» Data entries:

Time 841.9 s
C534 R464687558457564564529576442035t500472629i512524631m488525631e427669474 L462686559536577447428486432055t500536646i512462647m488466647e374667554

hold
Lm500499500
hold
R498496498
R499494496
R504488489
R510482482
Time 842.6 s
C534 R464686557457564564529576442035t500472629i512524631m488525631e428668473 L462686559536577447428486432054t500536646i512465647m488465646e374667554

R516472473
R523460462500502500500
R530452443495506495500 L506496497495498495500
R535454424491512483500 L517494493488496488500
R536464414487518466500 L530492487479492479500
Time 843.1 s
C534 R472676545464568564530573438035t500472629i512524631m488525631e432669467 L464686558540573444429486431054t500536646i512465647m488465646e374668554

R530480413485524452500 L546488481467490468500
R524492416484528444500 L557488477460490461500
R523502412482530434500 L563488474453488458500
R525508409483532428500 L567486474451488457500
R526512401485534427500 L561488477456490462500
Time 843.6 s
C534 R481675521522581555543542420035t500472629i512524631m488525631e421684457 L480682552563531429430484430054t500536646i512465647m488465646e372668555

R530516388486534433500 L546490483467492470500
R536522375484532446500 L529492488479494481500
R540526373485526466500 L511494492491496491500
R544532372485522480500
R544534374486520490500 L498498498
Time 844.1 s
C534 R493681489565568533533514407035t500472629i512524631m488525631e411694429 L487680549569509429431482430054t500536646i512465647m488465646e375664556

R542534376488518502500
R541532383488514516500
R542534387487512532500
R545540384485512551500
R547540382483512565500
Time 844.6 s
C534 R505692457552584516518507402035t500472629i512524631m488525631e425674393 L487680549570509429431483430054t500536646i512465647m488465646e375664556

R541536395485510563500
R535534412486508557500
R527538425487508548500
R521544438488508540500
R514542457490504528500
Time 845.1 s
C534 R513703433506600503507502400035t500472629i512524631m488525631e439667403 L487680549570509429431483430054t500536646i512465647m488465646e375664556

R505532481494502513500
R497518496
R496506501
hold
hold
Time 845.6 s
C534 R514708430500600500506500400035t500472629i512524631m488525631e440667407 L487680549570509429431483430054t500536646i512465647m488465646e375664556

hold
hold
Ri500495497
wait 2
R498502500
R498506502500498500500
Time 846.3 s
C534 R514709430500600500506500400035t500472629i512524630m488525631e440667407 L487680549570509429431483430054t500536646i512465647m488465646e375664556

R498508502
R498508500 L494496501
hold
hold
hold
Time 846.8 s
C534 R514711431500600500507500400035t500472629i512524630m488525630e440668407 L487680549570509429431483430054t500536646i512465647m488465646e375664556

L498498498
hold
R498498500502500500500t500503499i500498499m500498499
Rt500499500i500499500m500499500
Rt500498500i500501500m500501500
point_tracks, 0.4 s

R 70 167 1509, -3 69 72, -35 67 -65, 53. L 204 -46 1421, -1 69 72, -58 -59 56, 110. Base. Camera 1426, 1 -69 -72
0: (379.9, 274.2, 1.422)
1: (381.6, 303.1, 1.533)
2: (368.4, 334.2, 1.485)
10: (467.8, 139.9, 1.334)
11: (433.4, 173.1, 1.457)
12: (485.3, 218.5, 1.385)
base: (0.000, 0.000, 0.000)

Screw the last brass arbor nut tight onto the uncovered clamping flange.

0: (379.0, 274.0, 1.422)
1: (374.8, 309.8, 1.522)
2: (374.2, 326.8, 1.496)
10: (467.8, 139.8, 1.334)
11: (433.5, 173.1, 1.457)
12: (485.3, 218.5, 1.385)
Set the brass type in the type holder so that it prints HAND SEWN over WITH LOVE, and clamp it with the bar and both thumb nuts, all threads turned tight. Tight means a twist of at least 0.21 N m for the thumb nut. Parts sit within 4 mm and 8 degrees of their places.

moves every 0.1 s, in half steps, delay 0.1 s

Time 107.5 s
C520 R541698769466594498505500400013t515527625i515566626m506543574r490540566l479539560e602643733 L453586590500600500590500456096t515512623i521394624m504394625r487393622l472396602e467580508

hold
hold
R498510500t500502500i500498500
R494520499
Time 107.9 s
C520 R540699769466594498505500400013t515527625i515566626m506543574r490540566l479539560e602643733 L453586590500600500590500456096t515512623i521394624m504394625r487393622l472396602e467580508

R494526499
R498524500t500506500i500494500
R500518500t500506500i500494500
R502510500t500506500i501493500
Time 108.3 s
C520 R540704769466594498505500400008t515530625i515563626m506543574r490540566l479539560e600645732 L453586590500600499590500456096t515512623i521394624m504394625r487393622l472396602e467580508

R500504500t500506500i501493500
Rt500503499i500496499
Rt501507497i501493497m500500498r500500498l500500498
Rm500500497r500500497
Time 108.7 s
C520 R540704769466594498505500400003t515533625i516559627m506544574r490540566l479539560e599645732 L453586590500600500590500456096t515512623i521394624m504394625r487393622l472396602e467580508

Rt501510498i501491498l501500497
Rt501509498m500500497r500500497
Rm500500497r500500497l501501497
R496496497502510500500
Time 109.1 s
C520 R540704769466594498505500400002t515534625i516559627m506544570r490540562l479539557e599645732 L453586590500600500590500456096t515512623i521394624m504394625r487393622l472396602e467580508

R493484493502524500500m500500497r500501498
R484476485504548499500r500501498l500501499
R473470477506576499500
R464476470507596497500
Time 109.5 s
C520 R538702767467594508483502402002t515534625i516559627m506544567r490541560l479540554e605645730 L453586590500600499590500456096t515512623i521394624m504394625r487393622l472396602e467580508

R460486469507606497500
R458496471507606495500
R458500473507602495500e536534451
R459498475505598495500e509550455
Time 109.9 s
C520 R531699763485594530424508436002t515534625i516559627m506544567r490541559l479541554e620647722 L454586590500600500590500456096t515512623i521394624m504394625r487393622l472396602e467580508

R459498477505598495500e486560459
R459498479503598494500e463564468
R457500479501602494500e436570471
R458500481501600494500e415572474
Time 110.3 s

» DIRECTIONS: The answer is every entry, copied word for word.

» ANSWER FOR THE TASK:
Time 841.9 s
C534 R464687558457564564529576442035t500472629i512524631m488525631e427669474 L462686559536577447428486432055t500536646i512462647m488466647e374667554

hold
Lm500499500
hold
R498496498
R499494496
R504488489
R510482482
Time 842.6 s
C534 R464686557457564564529576442035t500472629i512524631m488525631e428668473 L462686559536577447428486432054t500536646i512465647m488465646e374667554

R516472473
R523460462500502500500
R530452443495506495500 L506496497495498495500
R535454424491512483500 L517494493488496488500
R536464414487518466500 L530492487479492479500
Time 843.1 s
C534 R472676545464568564530573438035t500472629i512524631m488525631e432669467 L464686558540573444429486431054t500536646i512465647m488465646e374668554

R530480413485524452500 L546488481467490468500
R524492416484528444500 L557488477460490461500
R523502412482530434500 L563488474453488458500
R525508409483532428500 L567486474451488457500
R526512401485534427500 L561488477456490462500
Time 843.6 s
C534 R481675521522581555543542420035t500472629i512524631m488525631e421684457 L480682552563531429430484430054t500536646i512465647m488465646e372668555

R530516388486534433500 L546490483467492470500
R536522375484532446500 L529492488479494481500
R540526373485526466500 L511494492491496491500
R544532372485522480500
R544534374486520490500 L498498498
Time 844.1 s
C534 R493681489565568533533514407035t500472629i512524631m488525631e411694429 L487680549569509429431482430054t500536646i512465647m488465646e375664556

R542534376488518502500
R541532383488514516500
R542534387487512532500
R545540384485512551500
R547540382483512565500
Time 844.6 s
C534 R505692457552584516518507402035t500472629i512524631m488525631e425674393 L487680549570509429431483430054t500536646i512465647m488465646e375664556

R541536395485510563500
R535534412486508557500
R527538425487508548500
R521544438488508540500
R514542457490504528500
Time 845.1 s
C534 R513703433506600503507502400035t500472629i512524631m488525631e439667403 L487680549570509429431483430054t500536646i512465647m488465646e375664556

R505532481494502513500
R497518496
R496506501
hold
hold
Time 845.6 s
C534 R514708430500600500506500400035t500472629i512524631m488525631e440667407 L487680549570509429431483430054t500536646i512465647m488465646e375664556

hold
hold
Ri500495497
wait 2
R498502500
R498506502500498500500
Time 846.3 s
C534 R514709430500600500506500400035t500472629i512524630m488525631e440667407 L487680549570509429431483430054t500536646i512465647m488465646e375664556

R498508502
R498508500 L494496501
hold
hold
hold
Time 846.8 s
C534 R514711431500600500507500400035t500472629i512524630m488525630e440668407 L487680549570509429431483430054t500536646i512465647m488465646e375664556

L498498498
hold
R498498500502500500500t500503499i500498499m500498499
Rt500499500i500499500m500499500
Rt500498500i500501500m500501500
point_tracks, 0.4 s

R 70 167 1509, -3 69 72, -35 67 -65, 53. L 204 -46 1421, -1 69 72, -58 -59 56, 110. Base. Camera 1426, 1 -69 -72
0: (379.9, 274.2, 1.422)
1: (381.6, 303.1, 1.533)
2: (368.4, 334.2, 1.485)
10: (467.8, 139.9, 1.334)
11: (433.4, 173.1, 1.457)
12: (485.3, 218.5, 1.385)
base: (0.000, 0.000, 0.000)

Screw the last brass arbor nut tight onto the uncovered clamping flange.

0: (379.0, 274.0, 1.422)
1: (374.8, 309.8, 1.522)
2: (374.2, 326.8, 1.496)
10: (467.8, 139.8, 1.334)
11: (433.5, 173.1, 1.457)
12: (485.3, 218.5, 1.385)
Set the brass type in the type holder so that it prints HAND SEWN over WITH LOVE, and clamp it with the bar and both thumb nuts, all threads turned tight. Tight means a twist of at least 0.21 N m for the thumb nut. Parts sit within 4 mm and 8 degrees of their places.

moves every 0.1 s, in half steps, delay 0.1 s

Time 107.5 s
C520 R541698769466594498505500400013t515527625i515566626m506543574r490540566l479539560e602643733 L453586590500600500590500456096t515512623i521394624m504394625r487393622l472396602e467580508

hold
hold
R498510500t500502500i500498500
R494520499
Time 107.9 s
C520 R540699769466594498505500400013t515527625i515566626m506543574r490540566l479539560e602643733 L453586590500600500590500456096t515512623i521394624m504394625r487393622l472396602e467580508

R494526499
R498524500t500506500i500494500
R500518500t500506500i500494500
R502510500t500506500i501493500
Time 108.3 s
C520 R540704769466594498505500400008t515530625i515563626m506543574r490540566l479539560e600645732 L453586590500600499590500456096t515512623i521394624m504394625r487393622l472396602e467580508

R500504500t500506500i501493500
Rt500503499i500496499
Rt501507497i501493497m500500498r500500498l500500498
Rm500500497r500500497
Time 108.7 s
C520 R540704769466594498505500400003t515533625i516559627m506544574r490540566l479539560e599645732 L453586590500600500590500456096t515512623i521394624m504394625r487393622l472396602e467580508

Rt501510498i501491498l501500497
Rt501509498m500500497r500500497
Rm500500497r500500497l501501497
R496496497502510500500
Time 109.1 s
C520 R540704769466594498505500400002t515534625i516559627m506544570r490540562l479539557e599645732 L453586590500600500590500456096t515512623i521394624m504394625r487393622l472396602e467580508

R493484493502524500500m500500497r500501498
R484476485504548499500r500501498l500501499
R473470477506576499500
R464476470507596497500
Time 109.5 s
C520 R538702767467594508483502402002t515534625i516559627m506544567r490541560l479540554e605645730 L453586590500600499590500456096t515512623i521394624m504394625r487393622l472396602e467580508

R460486469507606497500
R458496471507606495500
R458500473507602495500e536534451
R459498475505598495500e509550455
Time 109.9 s
C520 R531699763485594530424508436002t515534625i516559627m506544567r490541559l479541554e620647722 L454586590500600500590500456096t515512623i521394624m504394625r487393622l472396602e467580508

R459498477505598495500e486560459
R459498479503598494500e463564468
R457500479501602494500e436570471
R458500481501600494500e415572474
Time 110.3 s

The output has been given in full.